Summary: With the energy “crisis” in California, concerted efforts have been made to bring water conservation to the fore of state policies. To its credit, the state has made significant progress tackling this issue. Still, with a growing population, it has far to go to protect future water use. A recent study examined some areas yet to be maximized.

California’s history of water debates has been long and contentious, spawning best-selling books, award-winning movies and decades-long court battles. At its heart is the issue of distribution. Namely, who gets water and when. About 75 percent of the available water in the state originates in the northern third while nearly 80 percent of the demand occurs in the south. Demand peaks during the summer when natural supplies are most constrained. Extended periods of flooding and drought are a natural part of the state’s climate regime. Agriculture uses 80 percent of the water supply while urban populations are projected to increase by 15 million (45 percent) by 2020.

The supply-driven policies that dammed rivers and brought pipelines, aqueducts and reservoirs to the state allowed agriculture to develop, cities to grow and put California on the path to becoming—according to recent numbers—the fifth largest economy in the world. But today, almost every major river in California is dammed, fish and wildlife species are being driven toward extinction, habitats are being destroyed and the decision-making is increasingly fractured and divisive. It’s clear the policies that played a hand in the state’s prosperity didn’t come without their costs and aren’t up to the challenges of the 21st century.

A combination of factors, including the rise of the environmental movement and the high cost of new development projects, led to movement away from traditional sources of water and dam-building. Water managers discovered that overseeing demand offers an alternative way of augmenting supply and can help meet the pressures of a growing population in a way that’s usually more cost effective and less environmentally damaging than traditional supply-side solutions. The key to addressing problems of water use in California is understanding the potential for demand management to balance the state’s limited supply with the needs of a growing population.

Demand management
To properly incorporate demand management into planning, we need an account of how and where the state’s water is being used, as well as the economic, social and environmental attributes of water in each region. Unfortunately, the lack of adequate information has seriously inhibited this discussion. The most recent California water plan, Bulletin 160-98, prepared some basic estimates—but they were limited in scope. Consequently, there’s very little information about the potential for comprehensive demand management programs and many plausible and economically viable options continue to be omitted. Yet, this information is vital to decisions about restoring the health of the San Francisco Bay Delta, meeting our Colorado River export limitations and setting a whole range of ecological, agricultural and urban policy priorities. Without this information, questions about the state’s future industrial production, immigration reform, land use and urban growth will be much harder to answer correctly.

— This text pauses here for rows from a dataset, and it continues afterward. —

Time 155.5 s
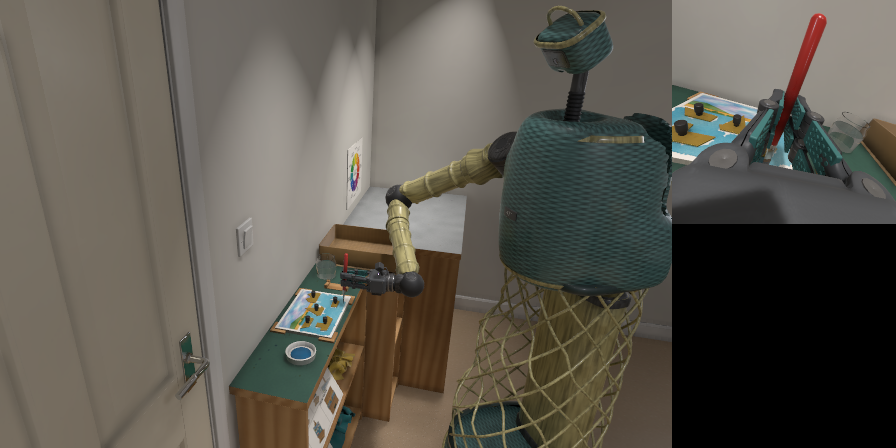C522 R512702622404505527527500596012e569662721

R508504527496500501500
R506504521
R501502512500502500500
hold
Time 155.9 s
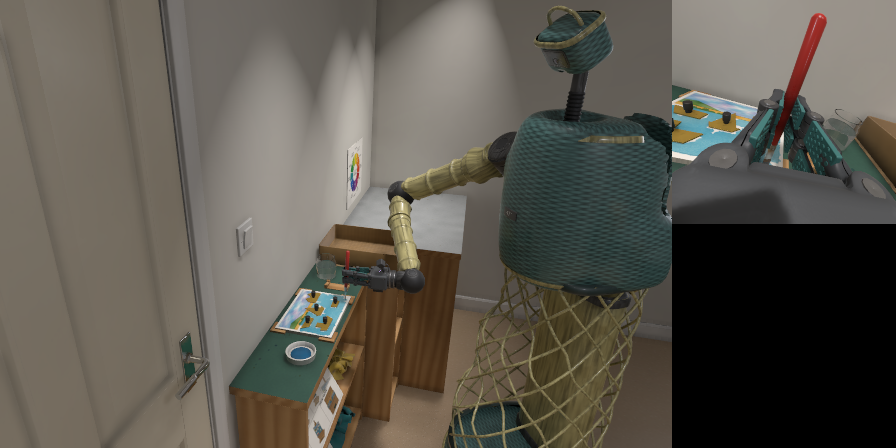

A Demand Side Management (DSM) study under way now aims to provide part of the missing information. The goal is to identify a broad set of possible demand management options in the urban and agricultural sectors and quantify the potential of these options for meeting current and future demands for water by increasing the efficiency and productivity of current uses. An attempt to identify and quantify all the benefits of improving efficiency wasn’t made. There are a number of related benefits that were omitted, such as reductions in wastewater costs, reductions in peak water systems loads, improved water quality and ecosystem enhancement. While these effects are all relevant and important, they’re outside the scope of the study. So far, the urban residential sector of the DSM study has been completed.

Where does it go?
Nearly 60 percent of all urban water use in California goes to meet residential needs: drinking, cooking, bathing, washing clothes and dishes, and watering gardens. Two-thirds of residential water is used inside; the remainder goes to gardens, lawns and other outdoor purposes. The residential sector is the largest urban user and studies suggest that it offers the largest volume of potential savings compared with other urban sectors. Water conservation programs that focus on the residential sector have been around in California for about two decades. In fact, many of the large agencies currently boast their residential per capita use is lower than it was in the early 1980s, mainly as a result of plumbing retrofits, education programs, water metering and water audit programs.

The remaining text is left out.